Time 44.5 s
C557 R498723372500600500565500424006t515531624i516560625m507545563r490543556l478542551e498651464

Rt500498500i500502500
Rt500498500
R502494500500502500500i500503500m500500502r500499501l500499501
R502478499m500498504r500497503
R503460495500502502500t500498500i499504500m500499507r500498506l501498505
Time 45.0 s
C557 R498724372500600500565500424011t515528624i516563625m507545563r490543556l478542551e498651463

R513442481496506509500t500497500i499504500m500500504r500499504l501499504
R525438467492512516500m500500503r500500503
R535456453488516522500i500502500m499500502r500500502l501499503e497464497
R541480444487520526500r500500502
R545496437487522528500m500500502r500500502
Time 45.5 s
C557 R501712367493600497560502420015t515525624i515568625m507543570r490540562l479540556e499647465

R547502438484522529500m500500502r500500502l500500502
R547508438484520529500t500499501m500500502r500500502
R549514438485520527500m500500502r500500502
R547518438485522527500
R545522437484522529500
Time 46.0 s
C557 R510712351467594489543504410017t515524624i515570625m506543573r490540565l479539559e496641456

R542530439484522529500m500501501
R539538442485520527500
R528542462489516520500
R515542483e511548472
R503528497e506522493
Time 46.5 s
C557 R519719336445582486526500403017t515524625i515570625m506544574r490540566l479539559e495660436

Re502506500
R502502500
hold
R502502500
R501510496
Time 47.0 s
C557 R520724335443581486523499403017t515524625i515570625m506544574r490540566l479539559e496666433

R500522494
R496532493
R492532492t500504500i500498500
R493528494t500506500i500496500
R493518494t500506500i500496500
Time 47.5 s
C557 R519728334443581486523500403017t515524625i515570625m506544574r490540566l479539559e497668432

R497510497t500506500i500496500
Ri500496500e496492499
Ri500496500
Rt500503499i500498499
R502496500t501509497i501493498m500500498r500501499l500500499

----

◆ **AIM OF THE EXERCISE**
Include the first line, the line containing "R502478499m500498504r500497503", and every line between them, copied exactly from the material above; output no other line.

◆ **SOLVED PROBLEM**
Time 44.5 s
C557 R498723372500600500565500424006t515531624i516560625m507545563r490543556l478542551e498651464

Rt500498500i500502500
Rt500498500
R502494500500502500500i500503500m500500502r500499501l500499501
R502478499m500498504r500497503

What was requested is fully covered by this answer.